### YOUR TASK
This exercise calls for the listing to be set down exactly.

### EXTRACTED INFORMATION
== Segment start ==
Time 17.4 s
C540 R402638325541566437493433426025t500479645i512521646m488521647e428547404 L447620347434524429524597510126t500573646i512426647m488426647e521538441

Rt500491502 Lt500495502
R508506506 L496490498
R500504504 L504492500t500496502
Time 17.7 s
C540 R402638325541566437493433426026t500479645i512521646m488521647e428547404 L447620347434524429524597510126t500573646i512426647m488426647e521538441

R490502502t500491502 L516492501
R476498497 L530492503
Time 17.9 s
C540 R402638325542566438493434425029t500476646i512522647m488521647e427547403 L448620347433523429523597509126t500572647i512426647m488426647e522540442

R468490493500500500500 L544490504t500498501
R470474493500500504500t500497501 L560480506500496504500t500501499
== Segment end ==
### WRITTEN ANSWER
Time 17.4 s
C540 R402638325541566437493433426025t500479645i512521646m488521647e428547404 L447620347434524429524597510126t500573646i512426647m488426647e521538441

Rt500491502 Lt500495502
R508506506 L496490498
R500504504 L504492500t500496502
Time 17.7 s
C540 R402638325541566437493433426026t500479645i512521646m488521647e428547404 L447620347434524429524597510126t500573646i512426647m488426647e521538441

R490502502t500491502 L516492501
R476498497 L530492503
Time 17.9 s
C540 R402638325542566438493434425029t500476646i512522647m488521647e427547403 L448620347433523429523597509126t500572647i512426647m488426647e522540442

R468490493500500500500 L544490504t500498501
R470474493500500504500t500497501 L560480506500496504500t500501499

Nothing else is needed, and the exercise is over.